また、シリア内戦では反アサド派を支持し、武器を供給している。しかし、米国が「アルカイダ」と連携するテロ組織と認定している「ヌスラ戦線」は反アサドの武装組織の1つである。カタールの武器が「テロリスト」の手に陥る危険性があると、米国は危惧している。 
 
 最近のフランスのマリでの軍事介入について、カタール首相は、記者会見で「軍事力では問題は解決しない」といって、「イスラム学者国際連合」の会長であり、モスリム同胞団のイデオローグでもあるYusef Abdullah al Qaradawiを「軍事介入でなく平和的な交渉役」に任命した。
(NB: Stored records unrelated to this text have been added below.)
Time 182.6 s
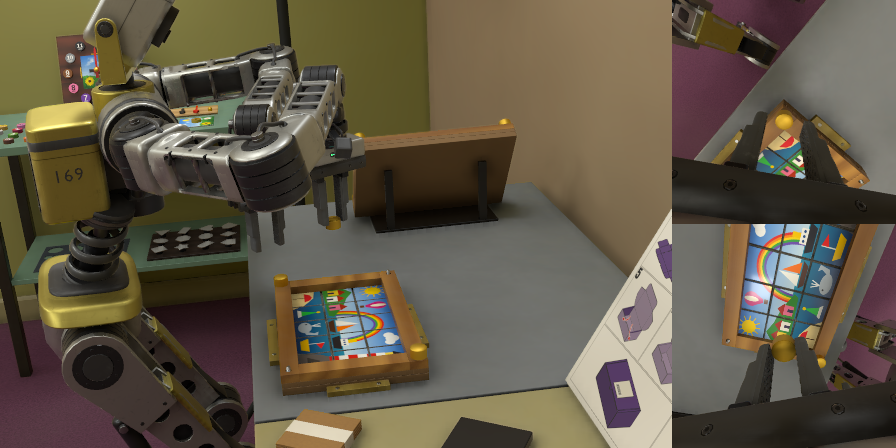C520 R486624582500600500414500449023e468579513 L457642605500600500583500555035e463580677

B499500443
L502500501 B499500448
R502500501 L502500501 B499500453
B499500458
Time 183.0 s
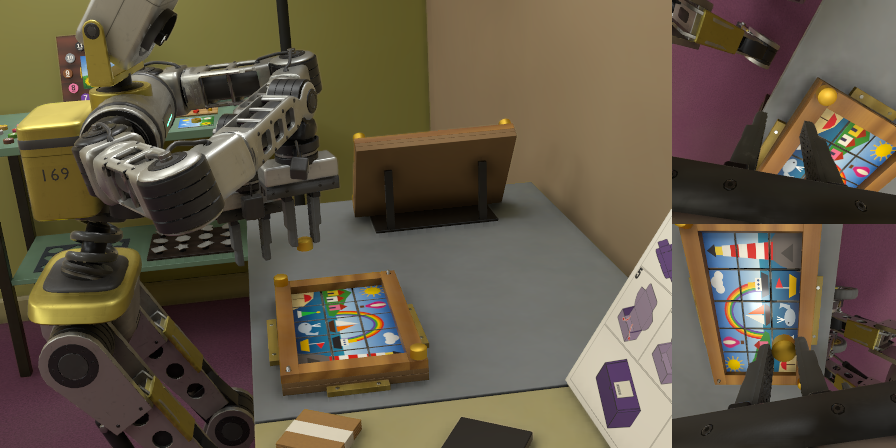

しかし、彼は、08年には英国、昨年はフランスに入国を拒否された「テロリスト」の思想家である。彼が、マリの和平交渉の仲介役が務まるはずはない。 
 
 オバマ政権は2期目に入り、アフガニスタンから撤退する。中東は、権力の空白地帯になるだろう。 
 
 その中で、カタールは、イランと協定を結び、ハマスを承認し、ヒズボラに武器を送り、シリアの反アサド派を支援している。これは、カタールが、米国と同盟しているのか、あるいは、衝突しているか、という謎を生んでいる。